Alle ore tredici, finite le lezioni scolastiche, siamo partiti con l'autobus
che ci ha portati a Modena.
Eravamo in anticipo rispetto all'inizio dello spettacolo così ci
hanno fatto accomodare in una stanza fredda e buia per provare le nostre
canzoni. Certo l'organizzazione non era il massimo, infatti al momento
di salire sul palco ci hanno portato da tutt'altra parte. Poi, trovata
la strada, una parte del coro è salito sul palco mentre l'altra
no e questo non ci ha permesso di posizionarci nel modo giusto. Finalmente
abbiamo cominciato a cantare eseguendo due brani natalizi in spagnolo
"Alegres pergonan" e "Los Reyes Magos". Siamo stati
molto bravi grazie anche all'accompagnamento al pianoforte di Matteo e
di
due ragazzi peruviani che suonavano i loro strumenti del Perù.

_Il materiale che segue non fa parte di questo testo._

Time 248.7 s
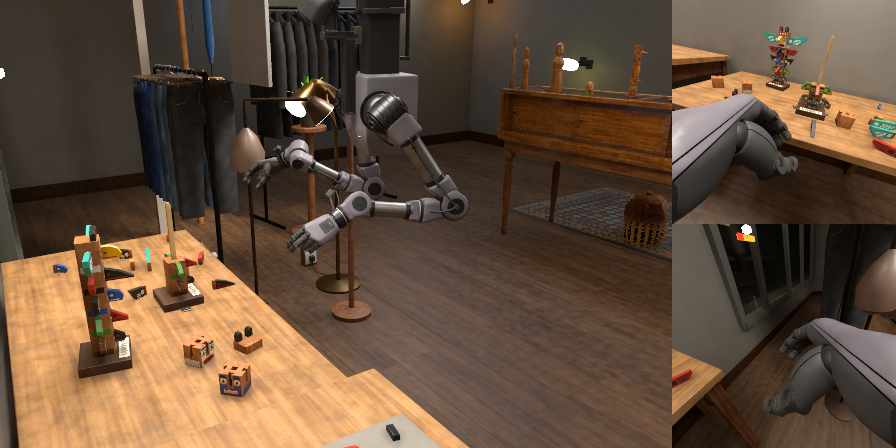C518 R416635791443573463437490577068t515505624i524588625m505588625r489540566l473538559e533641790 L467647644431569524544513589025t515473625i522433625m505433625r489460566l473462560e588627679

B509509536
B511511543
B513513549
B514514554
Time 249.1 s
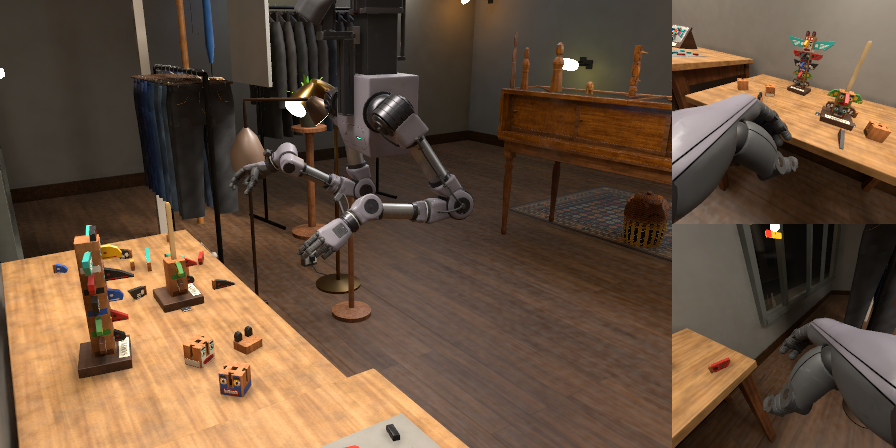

Sono strumenti molto particolari: uno è costruito con il tronco
di cactus, svuotato all'interno e lasciato essiccare togliendo le spine.
Le spine
sono poi reinserite all'interno insieme a della ghiaia di fiume. Per suonarlo
bisogna fare un movimento semicircolare con le braccia, in questo modo
la ghiaia e le spine toccandosi producono il suono. Altri strumenti erano
un tamburo di pelle di capra, delle maracas che hanno come particolarità
delle unghie
di capra che facendole muovere producono il suono, una mini chitarra con
dieci corde e uno strumento
di canne di bambù, una a fianco dell'altra, vuote all'interno,
che si suona soffiando. Noi ragazzi abbiamo avuto successo grazie soprattutto
alla nostra maestra di coro la bravissima Costanza Gallo. Abbiamo infatti
ricevuto molti complimenti anche dai dirigenti del teatro. Terminata la
nostra esibizione ci siamo seduti per continuare a seguire il concerto.
Molti altri ragazzi delle scuole medie e superiori si sono esibiti in
canti.
Mi ha colpito molto una cantante con un'abito celeste che si è
esibita in diversi brani, ma con un modo di cantare e ballare tutto suo.
Siamo ritornati a casa molto soddisfatti; è stata un'esperienza
unica che non dimenticheremo mai.
Beatrice
Dopo la scuola con il coro della Leonardo ci siamo recati al teatro Storchi
di Modena.
Appena arrivati, ci hanno fatto stare fuori più di un quarto d'ora.
La nostra prof. di musica ha convinto una delle tante persone che lavoravano
nel teatro a farci dare una stanza per provare i nostri pezzi.
In quella stanza abbiamo chiacchierato, mangiato e provato con la prof.
di canto Costanza.
La stanza non era tanto pulita, anzi sporchissima inoltre era tutto buio.
Finalmente quando eravamo pronti ad esibirci e tutti entusiasti per salire
sul palco è successo
un guaio perchè c'erano due signorine accompagnatrici che si hanno
portati in posti diversi, una metà
del nostro coro sul palco e un'altra metà a girovagare.
Per me l'organizzazione è stata pessima ma dopotutto siamo stati
bravi, o almeno credo,anche perchè
le canzoni erano difficili.
Dopo aver cantato ci hanno fatto mettere ad assistere allo spettacolo
in una posizione non tanto
favorevole per alcuni ragazzi che soffrivano di vertigini: eravamo in
galleria.
Dopo tante altre esibizioni l'ultima a me non è piaciuta: era una
ragazza che cantava e ballava in modo molto strano. In verità quella
giornata a Modena non mi è piaciuta per quanto riguarda l'organizzazione
però è stata emozionante la nostra esibizione.